Pengamat Skor MK Seharusnya Berikan Prospek untuk Parliamentary Threshold

JAKARTA – Putusan Mahkamah Konstitusi (MK) Nomor 60 Tahun 2024 membolehkan partai urusan politik (parpol) di dalam DPRD mengusung calon kepala area (cakada) pada Pilkada. MK beralasan, aturan ini untuk menjaga pengumuman sah yang tersebut diperoleh partai pada Pemilu, agar dapat digunakan untuk menyalurkan aspirasi.
Praktisi Hukum Nasrullah menilai, harusnya pandangan MK yang dimaksud juga berlaku di menjaga pernyataan partai di area DPR. Karena ada parpol bukan dapat menyalurkan aspirasi di dalam DPR lantaran terhalang aturan ambang batas parlemen atau parlementary threshold.
Namun ia mengungkapkan, MK terus-menerus menolak Perselisihan Hasil Pemilihan Umum (PHPU) terkait ambang batas parlemen terus-menerus ditolak.
“Harusnya (pemahaman sama juga digunakan di dalam DPR), cuman kan PHPU terkait hal yang dimaksud selama ini masih kerap ditolak MK, alasannya selalu lantaran open legal policy atau tujuan penyederhanaan jumlah keseluruhan partai politik,” kata Nasrullah, Kamis (22/8/2024).
Selain itu beliau mengatakan, putusan MK ini juga akan berdampak pada peraturan untuk mengusung presiden di dalam pemilihan 2029 mendatang.

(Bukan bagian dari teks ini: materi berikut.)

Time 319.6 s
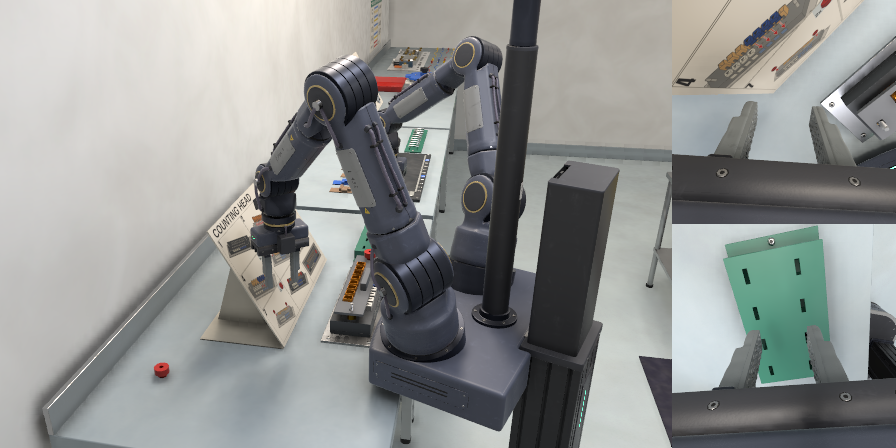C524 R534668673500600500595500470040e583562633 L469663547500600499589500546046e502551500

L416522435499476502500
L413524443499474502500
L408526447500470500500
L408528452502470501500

Walaupun, pertanyaan selanjutnya apakah partai nonparlemen akan dapat mengusung calon presiden.
Mengacu terhadap putusan MK, Nasrullah melihat, ada kata-kata rakyat yang tersebut juga terabaikan lantaran partai yang digunakan didukung bukan masuk ke parlemen.

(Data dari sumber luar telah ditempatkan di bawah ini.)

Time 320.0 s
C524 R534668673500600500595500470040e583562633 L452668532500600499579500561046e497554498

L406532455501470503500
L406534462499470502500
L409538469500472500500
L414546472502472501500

“Melalui putusan 60 kemarin, nampaknya kita mengawasi akan ada perkembangan wacana ke arah sana untuk menyamakan pengaturan presidential threshold, pertanyaan hukum yang dimaksud akan muncul apakah memungkinkan partai nonparlemen ke depannya dapat mencalonkan calon presiden atau seperti apa,” tutupnya.
Sebelumnya, MK sependapat aturan yang digunakan digugat Partai Buruh serta Partai Gelora membatasi pemenuhan hak konstitusional dari partai kebijakan pemerintah partisipan pemilihan umum yang tersebut telah dilakukan memperoleh ucapan sah pada pemilihan umum meskipun tiada miliki kursi di dalam DPRD. Akibatnya, menurunkan nilai pemilihan kepala tempat yang demokratis sebagaimana amanat Pasal 18 Ayat (4) UUD NRI Tahun 1945.
“Sebab, pernyataan sah hasil pilpres menjadi hilang lantaran tidak ada dapat digunakan oleh partai kebijakan pemerintah untuk menyalurkan aspirasinya memperjuangkan hak-haknya melalui akan calon kepala tempat yang tersebut akan diusungnya,” kata Hakim MK.
MK mengumumkan bahwa Pasal 18 Ayat (4) UUD NRI Tahun 1945 menghendaki pemilihan kepala wilayah yang digunakan demokratis. Salah satunya dengan membuka kesempatan untuk semua partai kebijakan pemerintah partisipan pemilihan umum yang tersebut miliki ucapan sah di pilpres untuk mengajukan akan calon kepala tempat agar penduduk dapat memperoleh ketersediaan beragam akan segera calon.